Douglas A. McIntyre is the co-founder, chief executive officer and editor in chief of 24/7 Wall St. and 24/7 Tempo. He has held these jobs since 2006.

McIntyre has written thousands of articles for 24/7 Wall St. He is an expert on corporate finance, the automotive industry, media companies and international finance. He has edited articles on national demographics, sports, personal income and travel.

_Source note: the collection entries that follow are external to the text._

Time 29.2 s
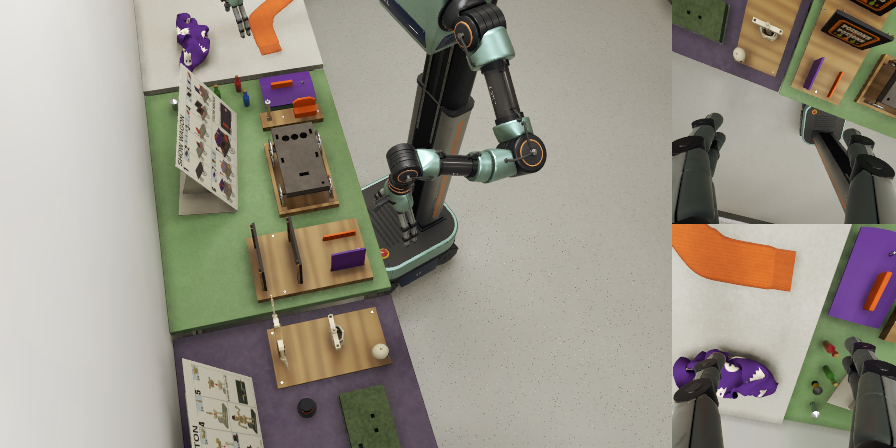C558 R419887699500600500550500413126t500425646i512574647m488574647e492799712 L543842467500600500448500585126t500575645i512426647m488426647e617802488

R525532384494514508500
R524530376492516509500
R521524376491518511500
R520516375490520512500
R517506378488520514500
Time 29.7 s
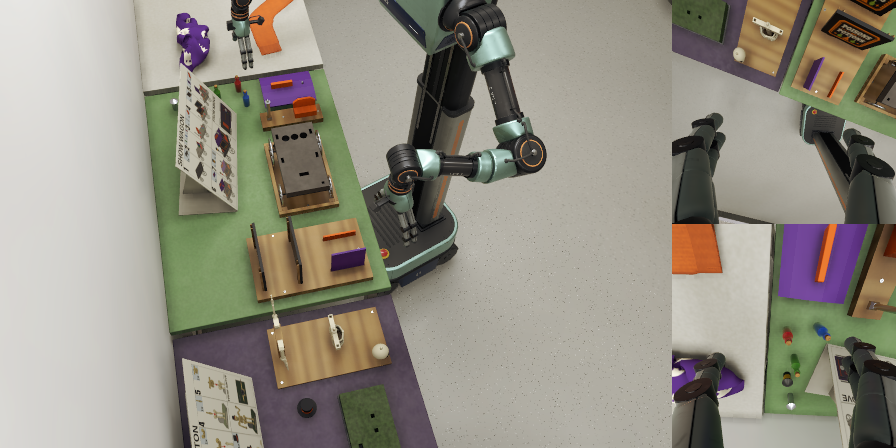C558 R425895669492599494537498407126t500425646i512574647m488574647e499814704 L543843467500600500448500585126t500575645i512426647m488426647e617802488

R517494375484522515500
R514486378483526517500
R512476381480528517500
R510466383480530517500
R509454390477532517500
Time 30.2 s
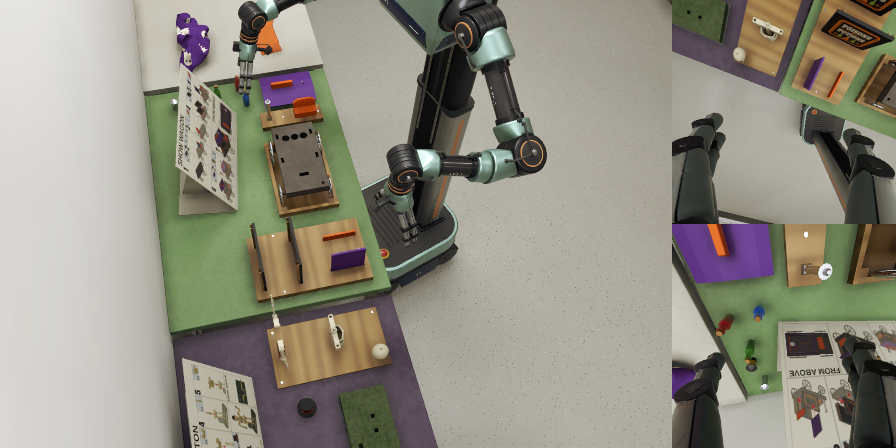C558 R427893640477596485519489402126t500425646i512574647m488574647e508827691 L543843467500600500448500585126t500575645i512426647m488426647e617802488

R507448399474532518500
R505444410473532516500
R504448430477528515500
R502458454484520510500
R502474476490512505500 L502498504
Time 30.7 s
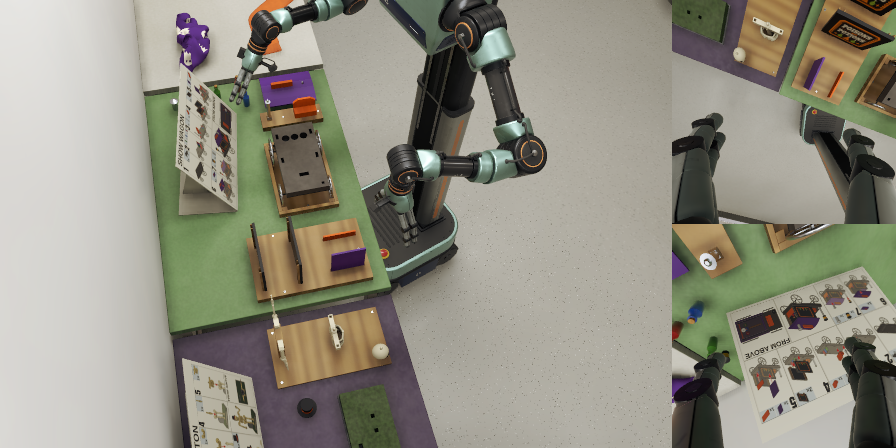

His work has been quoted or mentioned in The New York Times, The Wall Street Journal, Los Angeles Times, The Washington Post, NBC News, Time, The New Yorker, HuffPost USA Today, Business Insider, Yahoo, AOL, MarketWatch, The Atlantic, Bloomberg, New York Post, Chicago Tribune, Forbes, The Guardian and many other major publications. McIntyre has been a guest on CNBC, the BBC and television and radio stations across the country.

A magna cum laude graduate of Harvard College, McIntyre also was president of The Harvard Advocate. Founded in 1866, the Advocate is the oldest college publication in the United States.

TheStreet.com, Comps.com and Edgar Online are some of the public companies for which McIntyre served on the board of directors. He was a Vicinity Corporation board member when the company was sold to Microsoft in 2002. He served on the audit committees of some of these companies.

McIntyre has been the CEO of FutureSource, a provider of trading terminals and news to commodities and futures traders. He was president of Switchboard, the online phone directory company. He served as chairman and CEO of On2 Technologies, the video compression company that provided video compression software for Adobe’s Flash. Google bought On2 in 2009.